The murders committed by Charles Manson and his followers — better known as his “family” — 50 years ago continue to mesmerize those fascinated by the true crime horror of the slaughter of pregnant actress Sharon Tate and three others. This May, Charlie Says, a new film that explores the aftermath of those murders, is being released.
“Years after the shocking murders that made the name Charles Manson synonymous with pure evil,” offers the film’s distributor, IFC, “the three women who killed for him — Leslie Van Houten (Hannah Murray), Patricia Krenwinkel (Sosie Bacon), and Susan Atkins (Marianne Rendón) — remain under the spell of the infamous cult leader (Matt Smith). Confined to an isolated cellblock in a California penitentiary, the trio seem destined to live out the rest of their lives under the delusion that their crimes were part of a cosmic plan — until empathetic graduate student Karlene Faith (Merritt Wever) is enlisted to rehabilitate them. Convinced the prisoners are not the inhuman monsters the world believes them to be, Karlene begins the arduous process of breaking down the psychological barriers erected by Manson. But are the women ready to confront the horror of what they did? Boundary-pushing auteur Mary Harron (American Psycho, I Shot Andy Warhol) presents a provocative new perspective on one of the most notorious crimes of the 20th century.”

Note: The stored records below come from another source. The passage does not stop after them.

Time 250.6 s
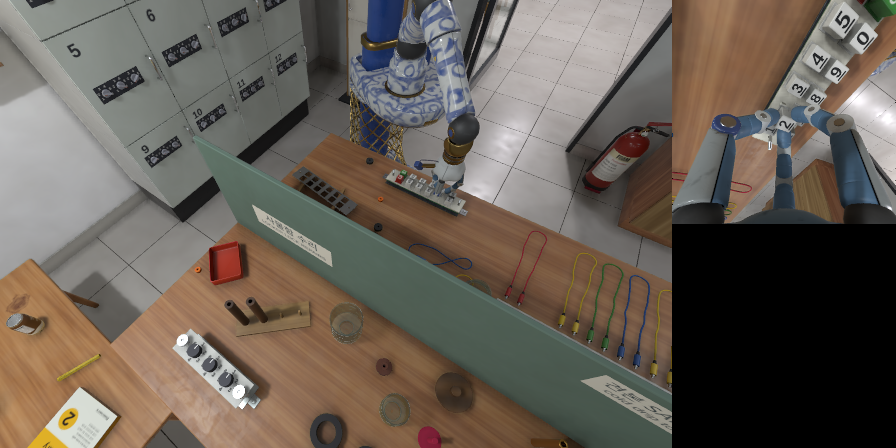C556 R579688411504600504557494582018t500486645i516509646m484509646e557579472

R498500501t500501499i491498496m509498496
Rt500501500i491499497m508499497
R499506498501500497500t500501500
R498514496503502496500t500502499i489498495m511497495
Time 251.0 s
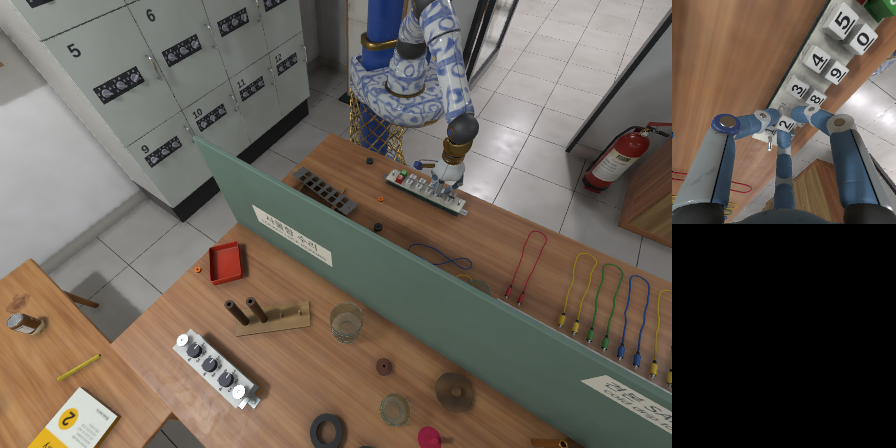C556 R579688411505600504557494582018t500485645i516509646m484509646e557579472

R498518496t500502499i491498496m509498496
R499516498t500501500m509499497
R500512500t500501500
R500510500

In an interview with TheUpcoming.com in England, screenwriter Guinevere Turner and director Mary Harron were asked why they wanted to make this film. “I was hired to write a film about the Manson girls — I can’t stand those two words together, considering they are women in their ’60s who have been in prison for 45 years,” says Guinevere. “I did a lot of research and tried to find a new way to tell the story and eventually I came across Karlene Faith and her time teaching them in prison. I thought, ‘This is a great story, this reimagining of a well-trodden territory from a woman’s perspective.'”
Adds Mary, “I was reading it as a friend as I was really intrigued when she said she was going to include the perspective of the women in prison three years after the murders and what happened to them, because no one has covered that. I said if the director who’s attached doesn’t do it, I would be interested. I love the women-in-prison stuff and I find Karlene a really wonderful character.” Needless to say, she ended up taking on the film.
Charlie Says will be released in theaters on May 10 and be available for streaming a week later.